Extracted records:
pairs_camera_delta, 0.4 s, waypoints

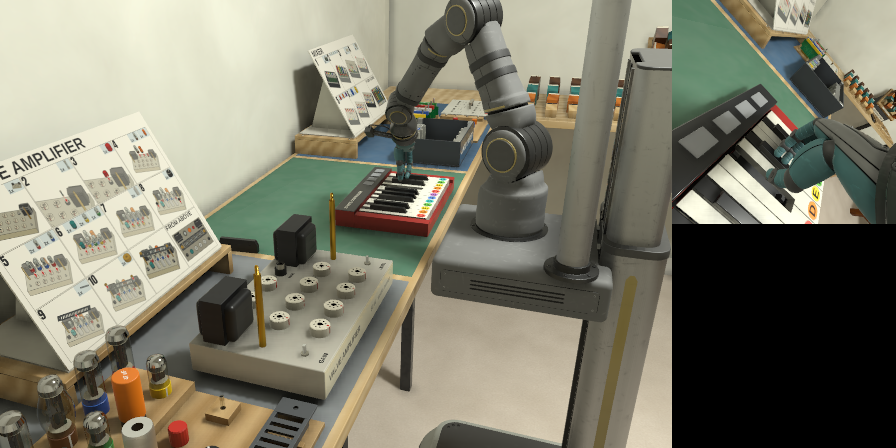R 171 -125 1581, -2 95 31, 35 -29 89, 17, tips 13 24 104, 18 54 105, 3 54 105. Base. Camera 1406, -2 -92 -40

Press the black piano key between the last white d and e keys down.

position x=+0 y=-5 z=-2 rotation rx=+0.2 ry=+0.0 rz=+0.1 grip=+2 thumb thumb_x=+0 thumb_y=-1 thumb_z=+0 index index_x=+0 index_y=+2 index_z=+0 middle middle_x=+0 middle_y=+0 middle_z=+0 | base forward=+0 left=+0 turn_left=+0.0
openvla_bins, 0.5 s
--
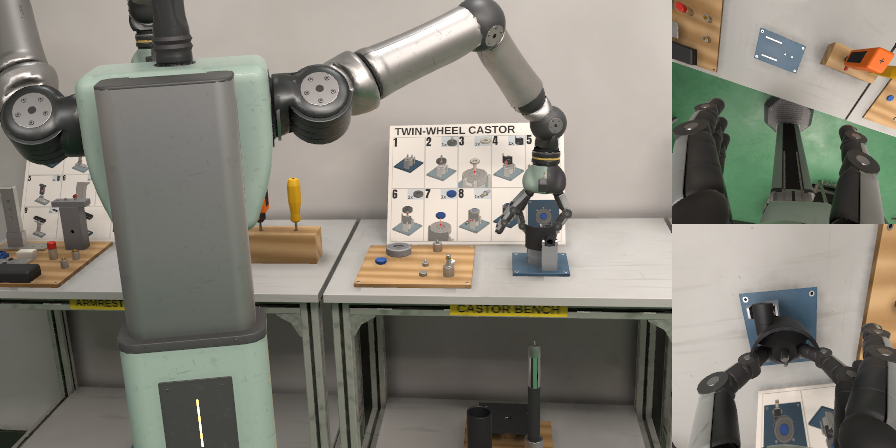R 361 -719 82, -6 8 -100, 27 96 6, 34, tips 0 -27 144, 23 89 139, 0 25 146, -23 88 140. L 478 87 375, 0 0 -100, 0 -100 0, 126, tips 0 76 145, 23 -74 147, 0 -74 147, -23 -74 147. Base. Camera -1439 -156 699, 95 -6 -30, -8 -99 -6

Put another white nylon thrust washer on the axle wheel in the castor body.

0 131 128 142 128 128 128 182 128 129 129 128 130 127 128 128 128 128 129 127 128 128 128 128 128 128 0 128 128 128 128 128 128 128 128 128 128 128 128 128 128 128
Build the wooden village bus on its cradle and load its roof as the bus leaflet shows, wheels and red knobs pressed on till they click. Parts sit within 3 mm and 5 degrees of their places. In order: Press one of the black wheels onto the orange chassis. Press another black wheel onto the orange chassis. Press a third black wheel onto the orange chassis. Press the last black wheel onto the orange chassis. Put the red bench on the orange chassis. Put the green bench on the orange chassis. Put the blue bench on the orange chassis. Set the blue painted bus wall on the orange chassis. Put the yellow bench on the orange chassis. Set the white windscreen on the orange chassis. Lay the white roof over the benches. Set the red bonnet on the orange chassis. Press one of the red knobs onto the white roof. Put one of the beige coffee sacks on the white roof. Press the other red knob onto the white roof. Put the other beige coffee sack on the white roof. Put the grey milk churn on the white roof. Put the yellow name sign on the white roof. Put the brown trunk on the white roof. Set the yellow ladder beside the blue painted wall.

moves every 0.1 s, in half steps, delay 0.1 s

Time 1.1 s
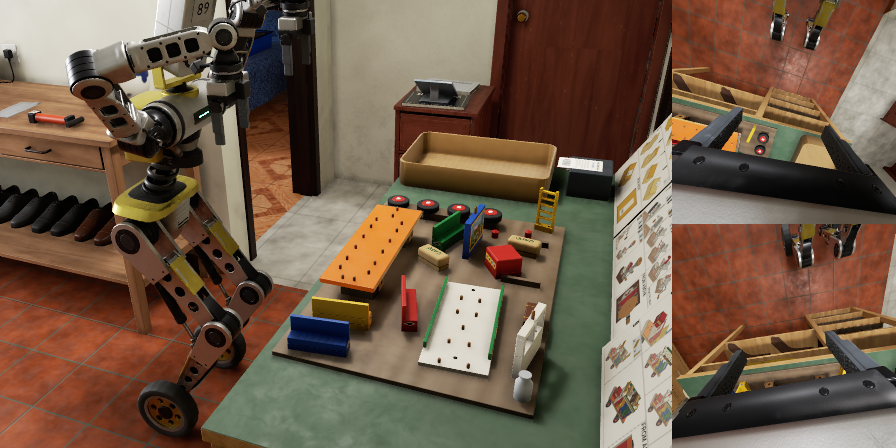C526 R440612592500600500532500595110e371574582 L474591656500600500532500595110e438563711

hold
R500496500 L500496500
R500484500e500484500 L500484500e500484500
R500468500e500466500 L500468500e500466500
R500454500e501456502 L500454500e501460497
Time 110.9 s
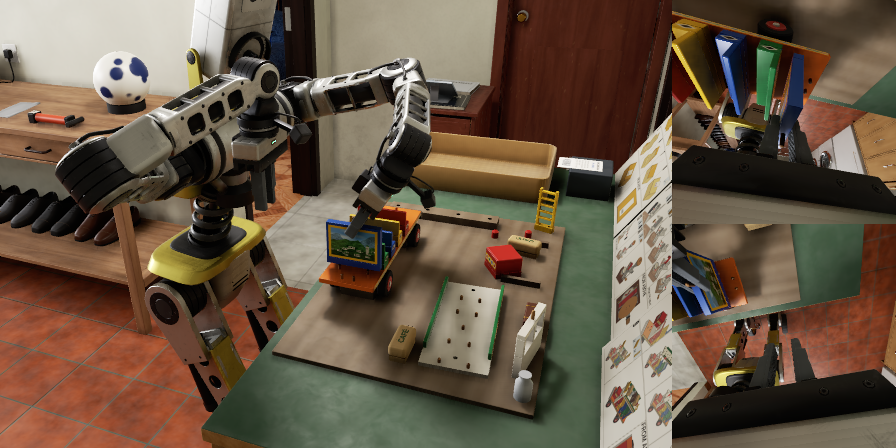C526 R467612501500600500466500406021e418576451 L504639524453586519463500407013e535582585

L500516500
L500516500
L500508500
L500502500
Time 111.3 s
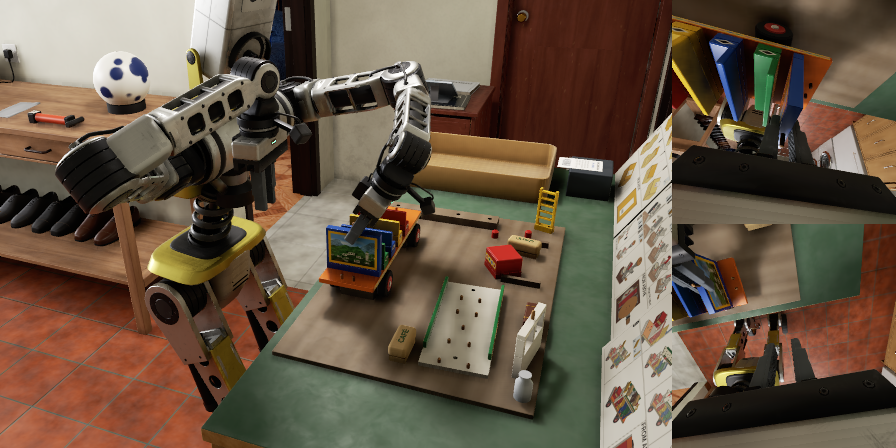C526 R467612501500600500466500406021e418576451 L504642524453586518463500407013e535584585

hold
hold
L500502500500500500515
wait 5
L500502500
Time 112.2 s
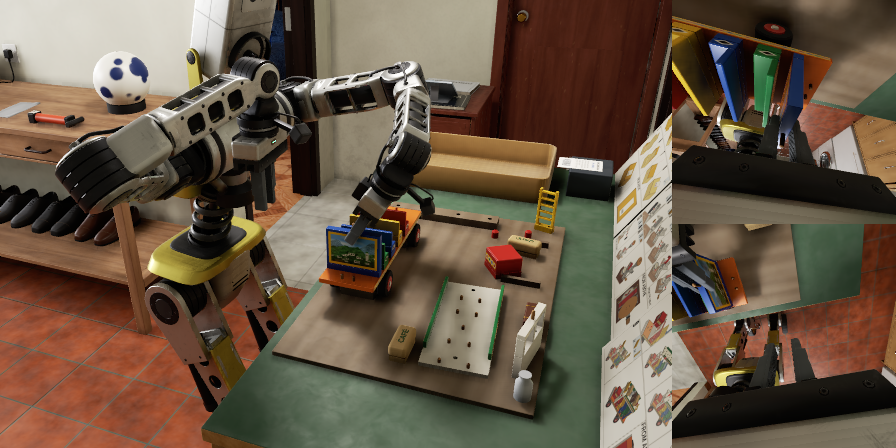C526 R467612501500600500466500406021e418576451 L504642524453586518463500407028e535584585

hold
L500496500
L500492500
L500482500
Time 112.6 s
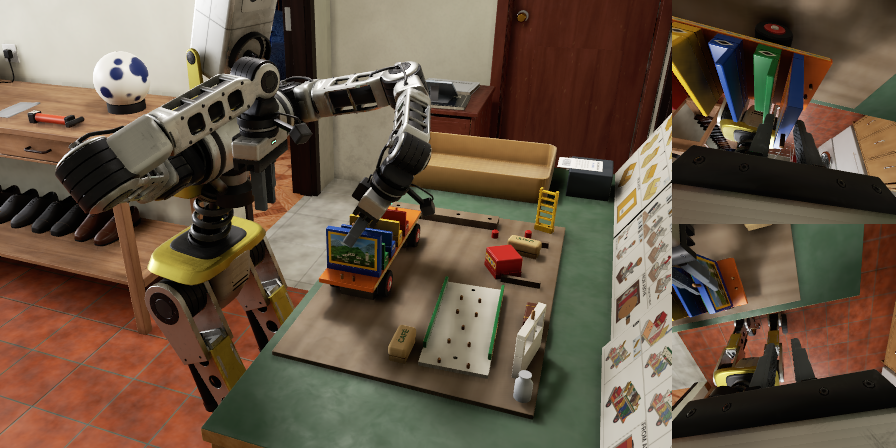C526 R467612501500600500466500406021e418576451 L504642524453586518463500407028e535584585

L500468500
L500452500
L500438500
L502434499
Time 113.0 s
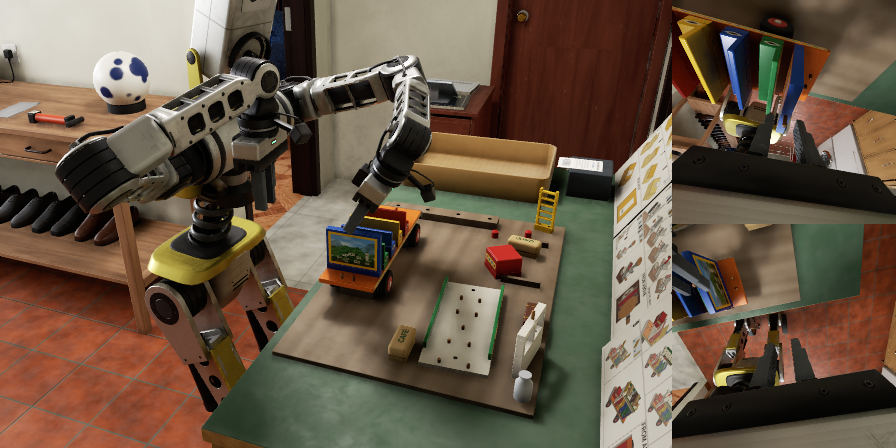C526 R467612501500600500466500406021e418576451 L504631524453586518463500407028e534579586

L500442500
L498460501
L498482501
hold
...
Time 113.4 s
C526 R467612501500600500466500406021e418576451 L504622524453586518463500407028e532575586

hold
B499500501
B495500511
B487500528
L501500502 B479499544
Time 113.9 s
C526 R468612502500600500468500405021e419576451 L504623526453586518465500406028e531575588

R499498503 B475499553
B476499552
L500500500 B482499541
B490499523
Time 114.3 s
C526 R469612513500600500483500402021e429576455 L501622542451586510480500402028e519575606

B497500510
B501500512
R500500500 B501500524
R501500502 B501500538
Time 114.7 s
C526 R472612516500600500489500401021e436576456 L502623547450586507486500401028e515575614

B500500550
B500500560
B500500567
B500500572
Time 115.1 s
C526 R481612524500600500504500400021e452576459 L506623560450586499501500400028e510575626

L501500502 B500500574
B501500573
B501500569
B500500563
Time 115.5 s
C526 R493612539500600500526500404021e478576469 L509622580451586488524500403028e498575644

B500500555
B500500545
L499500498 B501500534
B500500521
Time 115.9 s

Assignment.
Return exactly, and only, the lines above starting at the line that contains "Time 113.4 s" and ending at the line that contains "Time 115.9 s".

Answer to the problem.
Time 113.4 s
C526 R467612501500600500466500406021e418576451 L504622524453586518463500407028e532575586

hold
B499500501
B495500511
B487500528
L501500502 B479499544
Time 113.9 s
C526 R468612502500600500468500405021e419576451 L504623526453586518465500406028e531575588

R499498503 B475499553
B476499552
L500500500 B482499541
B490499523
Time 114.3 s
C526 R469612513500600500483500402021e429576455 L501622542451586510480500402028e519575606

B497500510
B501500512
R500500500 B501500524
R501500502 B501500538
Time 114.7 s
C526 R472612516500600500489500401021e436576456 L502623547450586507486500401028e515575614

B500500550
B500500560
B500500567
B500500572
Time 115.1 s
C526 R481612524500600500504500400021e452576459 L506623560450586499501500400028e510575626

L501500502 B500500574
B501500573
B501500569
B500500563
Time 115.5 s
C526 R493612539500600500526500404021e478576469 L509622580451586488524500403028e498575644

B500500555
B500500545
L499500498 B501500534
B500500521
Time 115.9 s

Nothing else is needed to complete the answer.